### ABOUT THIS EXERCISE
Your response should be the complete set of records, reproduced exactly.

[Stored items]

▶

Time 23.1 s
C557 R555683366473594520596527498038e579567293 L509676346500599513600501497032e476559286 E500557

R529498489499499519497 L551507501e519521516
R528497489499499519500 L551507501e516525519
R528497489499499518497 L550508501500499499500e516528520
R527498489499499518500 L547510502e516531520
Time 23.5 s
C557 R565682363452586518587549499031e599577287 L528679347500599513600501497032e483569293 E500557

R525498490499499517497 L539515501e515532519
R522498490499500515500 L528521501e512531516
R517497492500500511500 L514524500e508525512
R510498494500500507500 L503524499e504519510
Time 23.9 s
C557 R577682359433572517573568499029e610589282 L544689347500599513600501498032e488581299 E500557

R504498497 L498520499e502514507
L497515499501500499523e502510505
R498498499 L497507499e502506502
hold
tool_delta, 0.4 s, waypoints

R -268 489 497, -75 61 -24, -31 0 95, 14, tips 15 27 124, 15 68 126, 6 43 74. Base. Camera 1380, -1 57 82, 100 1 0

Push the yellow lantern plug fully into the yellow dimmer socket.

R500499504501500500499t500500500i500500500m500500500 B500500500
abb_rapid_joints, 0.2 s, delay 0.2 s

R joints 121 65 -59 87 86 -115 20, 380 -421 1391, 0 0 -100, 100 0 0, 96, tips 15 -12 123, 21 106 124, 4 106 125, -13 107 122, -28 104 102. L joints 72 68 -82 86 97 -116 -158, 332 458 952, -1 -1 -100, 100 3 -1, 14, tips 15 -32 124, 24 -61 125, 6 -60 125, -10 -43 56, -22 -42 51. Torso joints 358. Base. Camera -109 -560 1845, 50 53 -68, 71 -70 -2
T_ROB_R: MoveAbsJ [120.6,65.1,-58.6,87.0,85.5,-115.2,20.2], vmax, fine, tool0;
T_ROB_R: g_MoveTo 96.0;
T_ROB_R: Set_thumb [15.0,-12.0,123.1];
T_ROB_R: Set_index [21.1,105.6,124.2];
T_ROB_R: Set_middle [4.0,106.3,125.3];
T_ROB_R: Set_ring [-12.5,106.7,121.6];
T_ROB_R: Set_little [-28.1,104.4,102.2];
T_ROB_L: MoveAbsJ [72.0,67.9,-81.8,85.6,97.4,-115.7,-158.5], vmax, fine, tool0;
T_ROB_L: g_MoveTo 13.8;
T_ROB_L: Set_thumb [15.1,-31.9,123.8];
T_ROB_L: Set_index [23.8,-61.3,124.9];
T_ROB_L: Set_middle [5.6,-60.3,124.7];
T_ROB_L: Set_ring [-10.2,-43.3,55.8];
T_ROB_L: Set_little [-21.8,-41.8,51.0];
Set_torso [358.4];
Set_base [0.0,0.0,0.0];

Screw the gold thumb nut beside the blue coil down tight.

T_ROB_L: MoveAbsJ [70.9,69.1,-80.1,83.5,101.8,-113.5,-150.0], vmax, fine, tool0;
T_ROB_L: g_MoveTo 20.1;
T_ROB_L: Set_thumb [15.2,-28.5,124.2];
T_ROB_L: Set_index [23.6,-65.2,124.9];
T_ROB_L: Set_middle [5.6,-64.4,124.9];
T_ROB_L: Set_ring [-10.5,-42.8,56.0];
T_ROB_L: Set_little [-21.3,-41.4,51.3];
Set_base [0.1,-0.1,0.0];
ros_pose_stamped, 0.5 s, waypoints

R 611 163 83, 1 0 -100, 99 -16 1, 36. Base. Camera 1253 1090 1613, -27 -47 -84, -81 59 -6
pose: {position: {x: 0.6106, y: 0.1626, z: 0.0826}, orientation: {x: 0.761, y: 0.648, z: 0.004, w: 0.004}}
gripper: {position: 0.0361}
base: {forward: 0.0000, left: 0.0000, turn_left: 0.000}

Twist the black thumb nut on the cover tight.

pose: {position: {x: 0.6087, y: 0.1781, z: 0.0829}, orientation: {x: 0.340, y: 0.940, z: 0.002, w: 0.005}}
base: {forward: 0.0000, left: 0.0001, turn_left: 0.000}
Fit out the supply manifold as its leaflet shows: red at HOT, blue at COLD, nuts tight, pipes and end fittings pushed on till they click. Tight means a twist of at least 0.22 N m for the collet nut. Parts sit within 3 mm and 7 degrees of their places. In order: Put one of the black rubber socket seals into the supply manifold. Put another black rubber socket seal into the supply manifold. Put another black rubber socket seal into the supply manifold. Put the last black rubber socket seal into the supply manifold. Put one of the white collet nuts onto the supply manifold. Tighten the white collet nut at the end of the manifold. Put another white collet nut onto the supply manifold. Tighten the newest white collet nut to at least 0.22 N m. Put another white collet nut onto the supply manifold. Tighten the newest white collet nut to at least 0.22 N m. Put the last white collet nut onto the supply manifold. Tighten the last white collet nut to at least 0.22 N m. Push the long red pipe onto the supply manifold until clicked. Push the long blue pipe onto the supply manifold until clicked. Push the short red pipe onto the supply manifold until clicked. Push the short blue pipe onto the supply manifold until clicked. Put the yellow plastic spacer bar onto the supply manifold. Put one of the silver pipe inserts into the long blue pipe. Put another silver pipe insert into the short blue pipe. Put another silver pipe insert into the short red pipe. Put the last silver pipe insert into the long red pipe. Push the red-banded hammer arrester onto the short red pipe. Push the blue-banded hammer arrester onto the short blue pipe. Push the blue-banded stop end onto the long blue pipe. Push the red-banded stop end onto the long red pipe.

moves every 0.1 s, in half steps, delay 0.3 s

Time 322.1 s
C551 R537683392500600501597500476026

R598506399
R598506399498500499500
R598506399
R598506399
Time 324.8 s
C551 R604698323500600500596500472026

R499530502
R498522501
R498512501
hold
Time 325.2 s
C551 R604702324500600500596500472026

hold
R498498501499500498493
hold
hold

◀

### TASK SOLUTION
Time 23.1 s
C557 R555683366473594520596527498038e579567293 L509676346500599513600501497032e476559286 E500557

R529498489499499519497 L551507501e519521516
R528497489499499519500 L551507501e516525519
R528497489499499518497 L550508501500499499500e516528520
R527498489499499518500 L547510502e516531520
Time 23.5 s
C557 R565682363452586518587549499031e599577287 L528679347500599513600501497032e483569293 E500557

R525498490499499517497 L539515501e515532519
R522498490499500515500 L528521501e512531516
R517497492500500511500 L514524500e508525512
R510498494500500507500 L503524499e504519510
Time 23.9 s
C557 R577682359433572517573568499029e610589282 L544689347500599513600501498032e488581299 E500557

R504498497 L498520499e502514507
L497515499501500499523e502510505
R498498499 L497507499e502506502
hold
tool_delta, 0.4 s, waypoints

R -268 489 497, -75 61 -24, -31 0 95, 14, tips 15 27 124, 15 68 126, 6 43 74. Base. Camera 1380, -1 57 82, 100 1 0

Push the yellow lantern plug fully into the yellow dimmer socket.

R500499504501500500499t500500500i500500500m500500500 B500500500
abb_rapid_joints, 0.2 s, delay 0.2 s

R joints 121 65 -59 87 86 -115 20, 380 -421 1391, 0 0 -100, 100 0 0, 96, tips 15 -12 123, 21 106 124, 4 106 125, -13 107 122, -28 104 102. L joints 72 68 -82 86 97 -116 -158, 332 458 952, -1 -1 -100, 100 3 -1, 14, tips 15 -32 124, 24 -61 125, 6 -60 125, -10 -43 56, -22 -42 51. Torso joints 358. Base. Camera -109 -560 1845, 50 53 -68, 71 -70 -2
T_ROB_R: MoveAbsJ [120.6,65.1,-58.6,87.0,85.5,-115.2,20.2], vmax, fine, tool0;
T_ROB_R: g_MoveTo 96.0;
T_ROB_R: Set_thumb [15.0,-12.0,123.1];
T_ROB_R: Set_index [21.1,105.6,124.2];
T_ROB_R: Set_middle [4.0,106.3,125.3];
T_ROB_R: Set_ring [-12.5,106.7,121.6];
T_ROB_R: Set_little [-28.1,104.4,102.2];
T_ROB_L: MoveAbsJ [72.0,67.9,-81.8,85.6,97.4,-115.7,-158.5], vmax, fine, tool0;
T_ROB_L: g_MoveTo 13.8;
T_ROB_L: Set_thumb [15.1,-31.9,123.8];
T_ROB_L: Set_index [23.8,-61.3,124.9];
T_ROB_L: Set_middle [5.6,-60.3,124.7];
T_ROB_L: Set_ring [-10.2,-43.3,55.8];
T_ROB_L: Set_little [-21.8,-41.8,51.0];
Set_torso [358.4];
Set_base [0.0,0.0,0.0];

Screw the gold thumb nut beside the blue coil down tight.

T_ROB_L: MoveAbsJ [70.9,69.1,-80.1,83.5,101.8,-113.5,-150.0], vmax, fine, tool0;
T_ROB_L: g_MoveTo 20.1;
T_ROB_L: Set_thumb [15.2,-28.5,124.2];
T_ROB_L: Set_index [23.6,-65.2,124.9];
T_ROB_L: Set_middle [5.6,-64.4,124.9];
T_ROB_L: Set_ring [-10.5,-42.8,56.0];
T_ROB_L: Set_little [-21.3,-41.4,51.3];
Set_base [0.1,-0.1,0.0];
ros_pose_stamped, 0.5 s, waypoints

R 611 163 83, 1 0 -100, 99 -16 1, 36. Base. Camera 1253 1090 1613, -27 -47 -84, -81 59 -6
pose: {position: {x: 0.6106, y: 0.1626, z: 0.0826}, orientation: {x: 0.761, y: 0.648, z: 0.004, w: 0.004}}
gripper: {position: 0.0361}
base: {forward: 0.0000, left: 0.0000, turn_left: 0.000}

Twist the black thumb nut on the cover tight.

pose: {position: {x: 0.6087, y: 0.1781, z: 0.0829}, orientation: {x: 0.340, y: 0.940, z: 0.002, w: 0.005}}
base: {forward: 0.0000, left: 0.0001, turn_left: 0.000}
Fit out the supply manifold as its leaflet shows: red at HOT, blue at COLD, nuts tight, pipes and end fittings pushed on till they click. Tight means a twist of at least 0.22 N m for the collet nut. Parts sit within 3 mm and 7 degrees of their places. In order: Put one of the black rubber socket seals into the supply manifold. Put another black rubber socket seal into the supply manifold. Put another black rubber socket seal into the supply manifold. Put the last black rubber socket seal into the supply manifold. Put one of the white collet nuts onto the supply manifold. Tighten the white collet nut at the end of the manifold. Put another white collet nut onto the supply manifold. Tighten the newest white collet nut to at least 0.22 N m. Put another white collet nut onto the supply manifold. Tighten the newest white collet nut to at least 0.22 N m. Put the last white collet nut onto the supply manifold. Tighten the last white collet nut to at least 0.22 N m. Push the long red pipe onto the supply manifold until clicked. Push the long blue pipe onto the supply manifold until clicked. Push the short red pipe onto the supply manifold until clicked. Push the short blue pipe onto the supply manifold until clicked. Put the yellow plastic spacer bar onto the supply manifold. Put one of the silver pipe inserts into the long blue pipe. Put another silver pipe insert into the short blue pipe. Put another silver pipe insert into the short red pipe. Put the last silver pipe insert into the long red pipe. Push the red-banded hammer arrester onto the short red pipe. Push the blue-banded hammer arrester onto the short blue pipe. Push the blue-banded stop end onto the long blue pipe. Push the red-banded stop end onto the long red pipe.

moves every 0.1 s, in half steps, delay 0.3 s

Time 322.1 s
C551 R537683392500600501597500476026

R598506399
R598506399498500499500
R598506399
R598506399
Time 324.8 s
C551 R604698323500600500596500472026

R499530502
R498522501
R498512501
hold
Time 325.2 s
C551 R604702324500600500596500472026

hold
R498498501499500498493
hold
hold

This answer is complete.